Its incessant advantages and its increasing presence in the market make edge computing one of the safest technological values ​​for this 2023. A distributed computing infrastructure with the aim of bringing business applications closer to data sources, such as IoT devices or local edge servers.

And it is, in fact, this proximity to the data at its source that really offers great business advantages. Or what is the same: faster knowledge, better response times and greater availability of bandwidth. All this lays the foundations so that, in 2023, the enterprise market for edge computing is one of the most prosperous in the world.

At least this is what Deloitte assures in its report “Technology, Media and Telecom Predictions 2023”, where he predicts that the enterprise market for edge computing will grow 22% in 2023, compared to 4% growth in spending on enterprise networking equipment and 6% in overall enterprise IT.

This report highlights that companies will prioritize investment in hardware so that, when it matures, subsequent investment in software and services is diversified.
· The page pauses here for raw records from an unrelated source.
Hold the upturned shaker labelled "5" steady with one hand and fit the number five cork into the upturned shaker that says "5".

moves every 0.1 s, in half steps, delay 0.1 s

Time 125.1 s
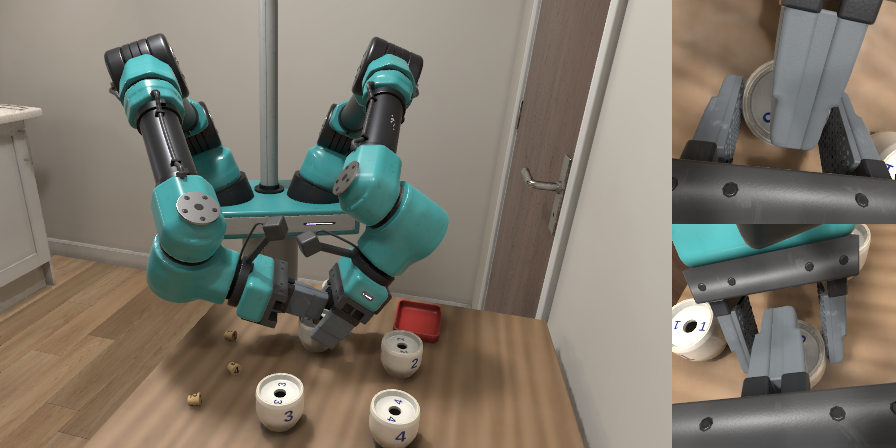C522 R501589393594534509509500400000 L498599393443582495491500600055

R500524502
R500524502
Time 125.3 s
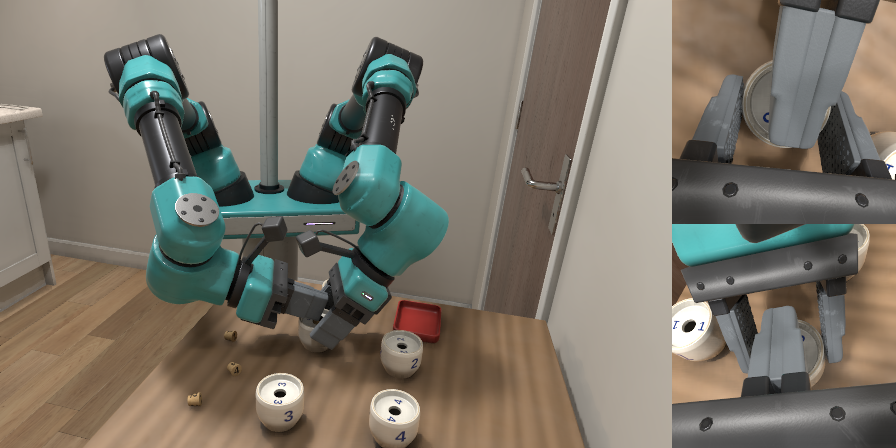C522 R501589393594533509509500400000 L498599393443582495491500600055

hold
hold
And it is that, another of the advantages for companies that investment in edge computing supposes is that the cost is reduced and the efficiency of the networks is increased in comparison with those known as distant clouds.

They can’t deliver the real-time data and response times demanded by newer applications. Consequently, more organizations are considering a hybrid cloud model that augments existing cloud strategies with edge computing.

It distributes the scalable and elastic computing capabilities of the cloud closer to where devices generate and consume data. These locations can be as varied such as a company’s local server, a communications service provider’s central office or tower, a hyperscaler’s regional data center, an end-user device, or anywhere in between.

Diversity in the development of the edge computing ecosystem

One must also take into account the diversity in the development of the edge computing ecosystem. While chipmakers, device manufacturers, application developers, security specialists, and system integrators also feature prominently, there are four main third-party service providers:

hyperscalers: Organizations with architecture capable of reaching a global scale for which edge computing is complementary to their existing services as a Cloud provider. In the future they may abandon their own Cloud platforms by offering edge computing on their clients’ hardware.

Communication service providers: Although they offer their own edge computing services, they can do so in collaboration with hyperscalers connecting decentralized clouds with data centers or even local company devices, also using 5G networks in multi-access mode.

Infrastructure Equipment Vendors: They have begun to offer new edge computing solutions through the Cloud environment, undergoing a transition from the model of offering hardware to that of offering software, including SaaS (Software as a Service).

Edge Cloud Management: These are new management models that appear on platforms that allow the administration and management of emerging providers and applications.